その代わり、右腕の二の腕あたりから、にょきっと顔を出している。ぎょろりと目玉がこちらを見てくる。
「ギャアア!!!」
なんとか手でむしろうと、左手でキノコを掴もうとするのだが、そのたびにキノコは引っ込み、別のところからにょきっと生えてくるのだ。
「落ち着いてくれ!そう騒がれては話も出来ない!今のままでは僕は君の体から出ることは出来ないし、君だって僕を今引っこ抜いたらすごく痛いぞ!」
しばらくの戦いの末、最終的におでこから生えてきたキノコが「ギブアップだ!もうやめてくれ!」と叫んだところで私も疲れてしまってベッドに横になった。

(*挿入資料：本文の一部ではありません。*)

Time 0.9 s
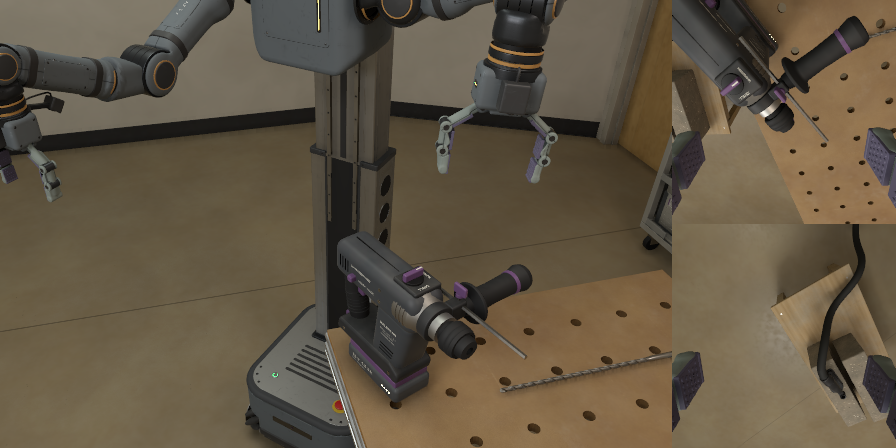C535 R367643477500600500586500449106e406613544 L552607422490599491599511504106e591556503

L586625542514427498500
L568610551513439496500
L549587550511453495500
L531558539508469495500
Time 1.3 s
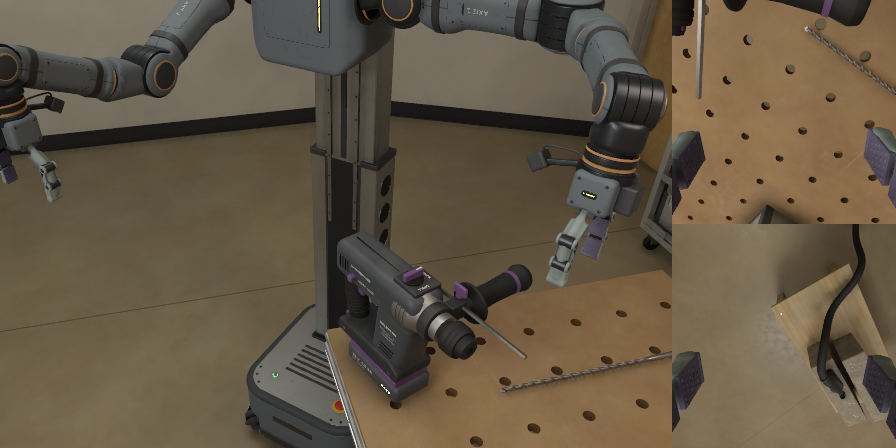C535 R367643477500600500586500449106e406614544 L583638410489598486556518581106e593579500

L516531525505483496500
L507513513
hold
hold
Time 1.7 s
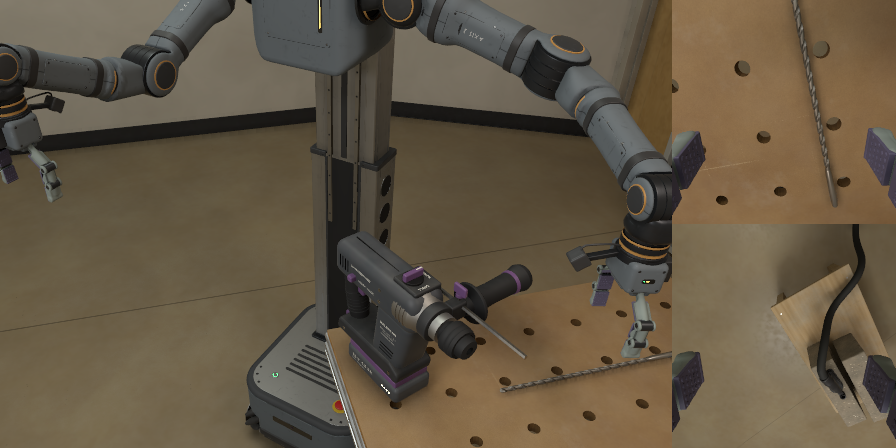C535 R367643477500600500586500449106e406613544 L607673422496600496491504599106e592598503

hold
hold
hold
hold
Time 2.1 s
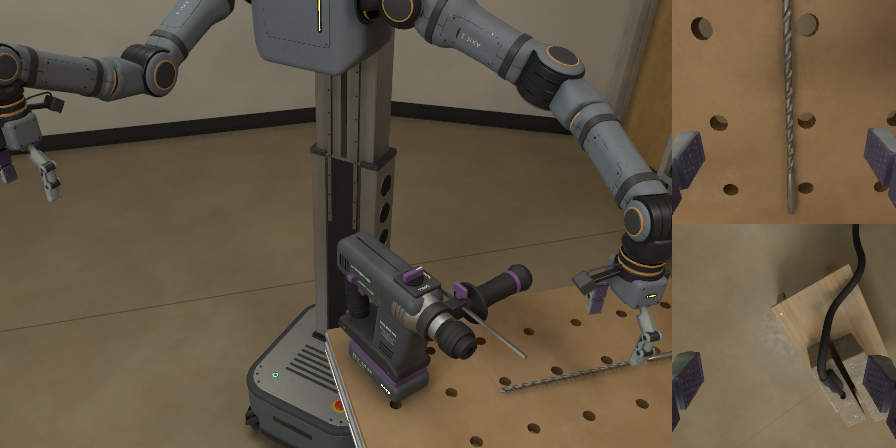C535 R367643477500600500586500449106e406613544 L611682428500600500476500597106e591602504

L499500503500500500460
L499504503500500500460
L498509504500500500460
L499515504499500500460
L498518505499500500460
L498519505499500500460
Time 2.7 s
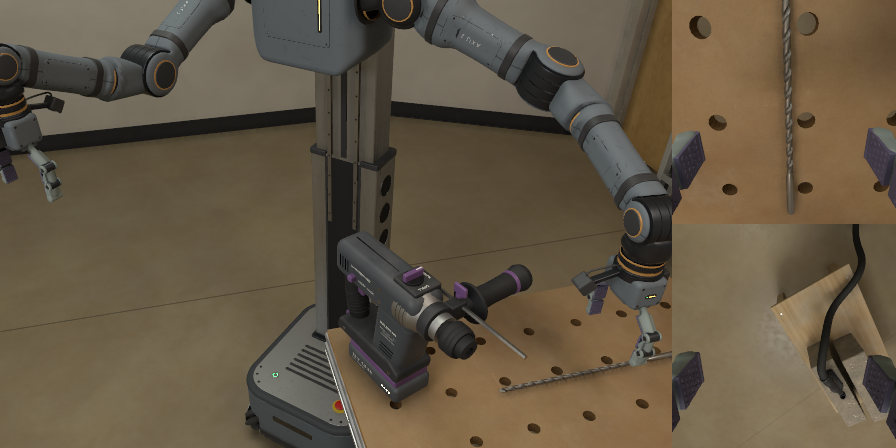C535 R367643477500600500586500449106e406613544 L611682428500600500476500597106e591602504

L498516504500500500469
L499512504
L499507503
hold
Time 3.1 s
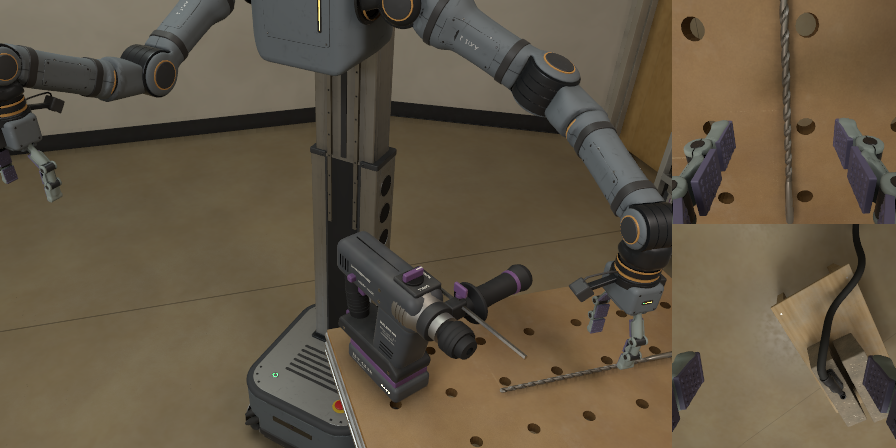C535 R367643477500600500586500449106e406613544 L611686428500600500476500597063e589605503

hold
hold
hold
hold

風邪の時に、突拍子もない夢を見るあれときっと同じだ。これは夢で、現実じゃない。
現実で良いわけがない。
「二度寝はオススメしないぞ、昨日君と一緒にいた女の子に連絡を取った方が良い」
「え、なんでそのことを知っているの?」
「そりゃあ知っているさ、僕はあのときに君の体の中に入った胞子から生まれたんだから。言葉は君の脳みそから拝借した。しゃべり方は君が好きなキャラクターからだ。あの漫画面白いな、さっき君の記憶をたよりに読んで見たんだが、人間の正義感というものには興味をそそられる」
「あのキノコの胞子から!?じゃあ、ミキにもお前みたいなのが生えてるって事!?」
「ん?ああいや、それはちょっと僕にも分かりかねる。あの子は思いっきり吸っていたからな、それに体質もあるだろう。僕は君の体全てをいただこうとしたんだが、どうにも上手く行かなくてね。食生活が良かったのかな、お母さんに感謝するべきだ」
あれこれと考えることはあったが、このキノコが言うことが確かなのであれば、急いでミキに連絡を取る必要がある。
「ミキに連絡したら、話を聞かせて」
「さっきからそう言ってるのに君が僕の話を聞いてくれないんじゃあないか。なんだ、人間ってのはみんなこんな身勝手な種族なのか?」
キノコの話を無視して、私はすぐさまミキに電話をかける。
何度コールしても、ミキが電話に出ることはなく、私は恐ろしくなって急いで制服に着替えて家を飛び出した。
まだ朝もやのかかった、人通りの少ない住宅街。
ミキの家はそう遠くないところにある。
いつもバスケの練習を一緒にしている公園を曲がって、すぐのところだ。
最短でミキの家の前に付くと、私は、はたと立ち止まった。
目をこすり、もう一度その光景を目の当たりにする。
「うそでしょ」
「あらまあ、こりゃたまげた」
――ミキの家の庭に、大きな白いキノコが生えていた。